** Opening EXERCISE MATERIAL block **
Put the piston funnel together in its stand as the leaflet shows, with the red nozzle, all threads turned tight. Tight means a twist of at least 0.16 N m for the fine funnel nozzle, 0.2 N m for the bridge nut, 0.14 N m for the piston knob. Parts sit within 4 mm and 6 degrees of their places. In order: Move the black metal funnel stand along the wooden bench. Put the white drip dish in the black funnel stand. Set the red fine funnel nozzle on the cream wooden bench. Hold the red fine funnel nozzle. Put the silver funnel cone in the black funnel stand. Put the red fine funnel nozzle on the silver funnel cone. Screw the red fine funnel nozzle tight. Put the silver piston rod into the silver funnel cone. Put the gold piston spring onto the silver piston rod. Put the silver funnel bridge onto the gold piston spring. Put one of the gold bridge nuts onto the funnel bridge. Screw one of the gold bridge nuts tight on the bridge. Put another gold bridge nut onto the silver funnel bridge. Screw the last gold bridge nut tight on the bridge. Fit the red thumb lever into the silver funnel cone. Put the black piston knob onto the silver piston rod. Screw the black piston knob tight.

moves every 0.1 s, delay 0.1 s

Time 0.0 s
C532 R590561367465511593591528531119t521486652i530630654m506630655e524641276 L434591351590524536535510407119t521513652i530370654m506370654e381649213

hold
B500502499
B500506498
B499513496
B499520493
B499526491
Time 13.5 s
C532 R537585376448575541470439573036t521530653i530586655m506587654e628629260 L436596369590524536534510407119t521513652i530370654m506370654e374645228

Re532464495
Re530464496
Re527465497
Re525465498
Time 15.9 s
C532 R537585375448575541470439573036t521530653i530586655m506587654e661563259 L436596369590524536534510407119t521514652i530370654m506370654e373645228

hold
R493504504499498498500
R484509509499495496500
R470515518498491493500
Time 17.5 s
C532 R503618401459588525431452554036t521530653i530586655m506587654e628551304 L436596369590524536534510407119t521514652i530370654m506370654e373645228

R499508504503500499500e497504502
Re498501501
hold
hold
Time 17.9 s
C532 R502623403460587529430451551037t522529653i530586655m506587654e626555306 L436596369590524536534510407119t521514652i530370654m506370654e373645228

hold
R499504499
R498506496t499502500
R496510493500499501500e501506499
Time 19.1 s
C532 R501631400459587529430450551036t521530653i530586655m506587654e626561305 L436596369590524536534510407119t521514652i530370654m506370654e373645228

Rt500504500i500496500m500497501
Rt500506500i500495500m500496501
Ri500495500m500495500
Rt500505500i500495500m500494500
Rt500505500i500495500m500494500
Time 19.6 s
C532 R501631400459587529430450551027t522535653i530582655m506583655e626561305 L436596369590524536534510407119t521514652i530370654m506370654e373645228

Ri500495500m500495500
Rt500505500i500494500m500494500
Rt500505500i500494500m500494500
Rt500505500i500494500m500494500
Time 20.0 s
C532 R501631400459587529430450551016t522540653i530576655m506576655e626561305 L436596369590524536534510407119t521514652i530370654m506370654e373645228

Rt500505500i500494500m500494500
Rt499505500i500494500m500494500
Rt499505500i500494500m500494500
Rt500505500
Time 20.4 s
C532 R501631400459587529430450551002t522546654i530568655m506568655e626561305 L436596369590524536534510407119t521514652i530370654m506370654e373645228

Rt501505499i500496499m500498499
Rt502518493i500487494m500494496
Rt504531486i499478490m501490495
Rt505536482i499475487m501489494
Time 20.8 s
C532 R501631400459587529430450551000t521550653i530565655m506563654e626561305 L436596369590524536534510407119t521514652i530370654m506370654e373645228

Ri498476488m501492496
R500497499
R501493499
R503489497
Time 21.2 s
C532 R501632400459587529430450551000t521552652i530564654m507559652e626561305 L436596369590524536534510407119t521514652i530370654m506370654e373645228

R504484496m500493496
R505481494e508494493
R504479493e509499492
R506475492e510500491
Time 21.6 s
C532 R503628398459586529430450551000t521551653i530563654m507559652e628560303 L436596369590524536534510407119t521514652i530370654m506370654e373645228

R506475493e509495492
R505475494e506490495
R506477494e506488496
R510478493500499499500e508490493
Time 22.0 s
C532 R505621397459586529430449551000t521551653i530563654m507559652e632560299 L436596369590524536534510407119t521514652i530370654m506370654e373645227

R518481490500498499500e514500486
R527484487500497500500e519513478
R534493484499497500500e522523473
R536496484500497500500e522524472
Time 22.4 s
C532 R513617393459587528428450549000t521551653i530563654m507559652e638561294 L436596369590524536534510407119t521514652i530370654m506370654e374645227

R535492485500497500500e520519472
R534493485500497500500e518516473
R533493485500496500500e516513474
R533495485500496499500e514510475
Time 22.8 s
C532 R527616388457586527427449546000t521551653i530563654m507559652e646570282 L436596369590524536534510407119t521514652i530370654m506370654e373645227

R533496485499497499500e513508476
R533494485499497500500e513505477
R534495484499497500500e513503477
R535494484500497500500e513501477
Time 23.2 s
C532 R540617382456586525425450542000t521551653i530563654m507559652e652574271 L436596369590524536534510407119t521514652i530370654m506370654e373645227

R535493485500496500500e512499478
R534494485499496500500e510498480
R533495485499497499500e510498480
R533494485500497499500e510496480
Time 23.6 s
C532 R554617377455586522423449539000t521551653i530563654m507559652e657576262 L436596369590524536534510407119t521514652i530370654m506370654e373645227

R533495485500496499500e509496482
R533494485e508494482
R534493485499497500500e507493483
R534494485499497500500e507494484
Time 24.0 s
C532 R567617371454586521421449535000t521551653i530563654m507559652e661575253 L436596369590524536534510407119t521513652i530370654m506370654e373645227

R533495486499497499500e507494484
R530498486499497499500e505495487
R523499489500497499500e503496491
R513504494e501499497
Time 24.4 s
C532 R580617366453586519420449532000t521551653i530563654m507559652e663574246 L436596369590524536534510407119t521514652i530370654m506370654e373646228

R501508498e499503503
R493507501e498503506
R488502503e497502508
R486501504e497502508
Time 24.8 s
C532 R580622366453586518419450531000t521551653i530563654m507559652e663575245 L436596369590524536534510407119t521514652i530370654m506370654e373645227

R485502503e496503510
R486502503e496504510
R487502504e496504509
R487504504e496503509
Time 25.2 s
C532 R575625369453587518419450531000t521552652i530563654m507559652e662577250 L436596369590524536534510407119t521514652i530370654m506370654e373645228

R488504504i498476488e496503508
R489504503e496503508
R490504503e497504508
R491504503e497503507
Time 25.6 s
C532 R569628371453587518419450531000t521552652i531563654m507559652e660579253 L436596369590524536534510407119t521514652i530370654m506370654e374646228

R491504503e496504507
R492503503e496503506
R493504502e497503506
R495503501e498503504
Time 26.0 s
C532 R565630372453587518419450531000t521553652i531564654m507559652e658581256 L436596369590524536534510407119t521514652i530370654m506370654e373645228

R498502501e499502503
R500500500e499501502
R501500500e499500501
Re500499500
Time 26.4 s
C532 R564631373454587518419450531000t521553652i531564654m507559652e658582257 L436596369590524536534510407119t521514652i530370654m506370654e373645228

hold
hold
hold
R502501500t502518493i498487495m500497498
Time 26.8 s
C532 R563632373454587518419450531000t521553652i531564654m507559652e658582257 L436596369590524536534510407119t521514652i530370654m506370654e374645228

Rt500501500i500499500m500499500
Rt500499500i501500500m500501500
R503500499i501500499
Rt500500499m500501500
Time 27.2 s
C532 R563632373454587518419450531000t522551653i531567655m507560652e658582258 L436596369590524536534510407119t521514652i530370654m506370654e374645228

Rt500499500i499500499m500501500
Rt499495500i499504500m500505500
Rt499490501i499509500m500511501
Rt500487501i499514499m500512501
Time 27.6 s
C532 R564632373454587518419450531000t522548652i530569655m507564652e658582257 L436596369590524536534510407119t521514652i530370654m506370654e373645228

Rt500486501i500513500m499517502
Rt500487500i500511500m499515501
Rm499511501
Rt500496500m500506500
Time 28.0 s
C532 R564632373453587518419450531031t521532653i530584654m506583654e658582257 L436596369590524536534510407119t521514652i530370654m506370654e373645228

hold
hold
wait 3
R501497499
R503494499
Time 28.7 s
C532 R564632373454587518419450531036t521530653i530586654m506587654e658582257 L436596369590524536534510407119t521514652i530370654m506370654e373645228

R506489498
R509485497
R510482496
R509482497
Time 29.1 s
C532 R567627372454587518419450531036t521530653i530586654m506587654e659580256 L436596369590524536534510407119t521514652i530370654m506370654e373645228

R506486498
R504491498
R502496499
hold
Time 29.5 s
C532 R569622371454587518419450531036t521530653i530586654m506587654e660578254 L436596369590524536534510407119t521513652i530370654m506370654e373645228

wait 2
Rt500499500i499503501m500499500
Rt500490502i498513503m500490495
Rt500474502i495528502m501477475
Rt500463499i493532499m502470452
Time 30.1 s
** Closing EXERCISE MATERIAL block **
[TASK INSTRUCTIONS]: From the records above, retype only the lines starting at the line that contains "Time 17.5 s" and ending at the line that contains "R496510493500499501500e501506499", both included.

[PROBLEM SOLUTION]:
Time 17.5 s
C532 R503618401459588525431452554036t521530653i530586655m506587654e628551304 L436596369590524536534510407119t521514652i530370654m506370654e373645228

R499508504503500499500e497504502
Re498501501
hold
hold
Time 17.9 s
C532 R502623403460587529430451551037t522529653i530586655m506587654e626555306 L436596369590524536534510407119t521514652i530370654m506370654e373645228

hold
R499504499
R498506496t499502500
R496510493500499501500e501506499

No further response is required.